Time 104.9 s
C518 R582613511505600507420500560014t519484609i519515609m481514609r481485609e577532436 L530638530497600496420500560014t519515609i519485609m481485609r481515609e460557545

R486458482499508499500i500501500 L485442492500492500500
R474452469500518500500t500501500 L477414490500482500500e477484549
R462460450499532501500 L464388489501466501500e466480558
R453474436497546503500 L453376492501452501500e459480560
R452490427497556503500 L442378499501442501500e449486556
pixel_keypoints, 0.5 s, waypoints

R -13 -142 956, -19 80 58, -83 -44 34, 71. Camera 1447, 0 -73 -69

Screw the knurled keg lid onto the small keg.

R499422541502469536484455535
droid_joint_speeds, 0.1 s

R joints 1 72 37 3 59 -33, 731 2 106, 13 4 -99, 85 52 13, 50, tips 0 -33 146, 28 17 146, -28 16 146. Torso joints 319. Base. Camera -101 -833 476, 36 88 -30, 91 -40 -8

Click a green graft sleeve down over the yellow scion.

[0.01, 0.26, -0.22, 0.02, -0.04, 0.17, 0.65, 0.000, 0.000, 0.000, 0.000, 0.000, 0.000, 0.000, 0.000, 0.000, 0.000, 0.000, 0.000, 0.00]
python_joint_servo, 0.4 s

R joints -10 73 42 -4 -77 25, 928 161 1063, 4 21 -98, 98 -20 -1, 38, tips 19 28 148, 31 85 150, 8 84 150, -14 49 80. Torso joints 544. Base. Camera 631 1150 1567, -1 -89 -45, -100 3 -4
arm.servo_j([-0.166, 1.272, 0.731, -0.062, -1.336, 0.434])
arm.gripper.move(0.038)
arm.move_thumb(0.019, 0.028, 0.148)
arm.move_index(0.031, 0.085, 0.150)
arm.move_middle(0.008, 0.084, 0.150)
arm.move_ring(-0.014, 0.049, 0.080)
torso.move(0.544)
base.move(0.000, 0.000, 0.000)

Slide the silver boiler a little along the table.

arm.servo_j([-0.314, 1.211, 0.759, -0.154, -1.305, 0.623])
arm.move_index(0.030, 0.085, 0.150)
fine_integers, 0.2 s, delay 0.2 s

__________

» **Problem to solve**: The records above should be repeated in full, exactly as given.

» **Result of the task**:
Time 104.9 s
C518 R582613511505600507420500560014t519484609i519515609m481514609r481485609e577532436 L530638530497600496420500560014t519515609i519485609m481485609r481515609e460557545

R486458482499508499500i500501500 L485442492500492500500
R474452469500518500500t500501500 L477414490500482500500e477484549
R462460450499532501500 L464388489501466501500e466480558
R453474436497546503500 L453376492501452501500e459480560
R452490427497556503500 L442378499501442501500e449486556
pixel_keypoints, 0.5 s, waypoints

R -13 -142 956, -19 80 58, -83 -44 34, 71. Camera 1447, 0 -73 -69

Screw the knurled keg lid onto the small keg.

R499422541502469536484455535
droid_joint_speeds, 0.1 s

R joints 1 72 37 3 59 -33, 731 2 106, 13 4 -99, 85 52 13, 50, tips 0 -33 146, 28 17 146, -28 16 146. Torso joints 319. Base. Camera -101 -833 476, 36 88 -30, 91 -40 -8

Click a green graft sleeve down over the yellow scion.

[0.01, 0.26, -0.22, 0.02, -0.04, 0.17, 0.65, 0.000, 0.000, 0.000, 0.000, 0.000, 0.000, 0.000, 0.000, 0.000, 0.000, 0.000, 0.000, 0.00]
python_joint_servo, 0.4 s

R joints -10 73 42 -4 -77 25, 928 161 1063, 4 21 -98, 98 -20 -1, 38, tips 19 28 148, 31 85 150, 8 84 150, -14 49 80. Torso joints 544. Base. Camera 631 1150 1567, -1 -89 -45, -100 3 -4
arm.servo_j([-0.166, 1.272, 0.731, -0.062, -1.336, 0.434])
arm.gripper.move(0.038)
arm.move_thumb(0.019, 0.028, 0.148)
arm.move_index(0.031, 0.085, 0.150)
arm.move_middle(0.008, 0.084, 0.150)
arm.move_ring(-0.014, 0.049, 0.080)
torso.move(0.544)
base.move(0.000, 0.000, 0.000)

Slide the silver boiler a little along the table.

arm.servo_j([-0.314, 1.211, 0.759, -0.154, -1.305, 0.623])
arm.move_index(0.030, 0.085, 0.150)
fine_integers, 0.2 s, delay 0.2 s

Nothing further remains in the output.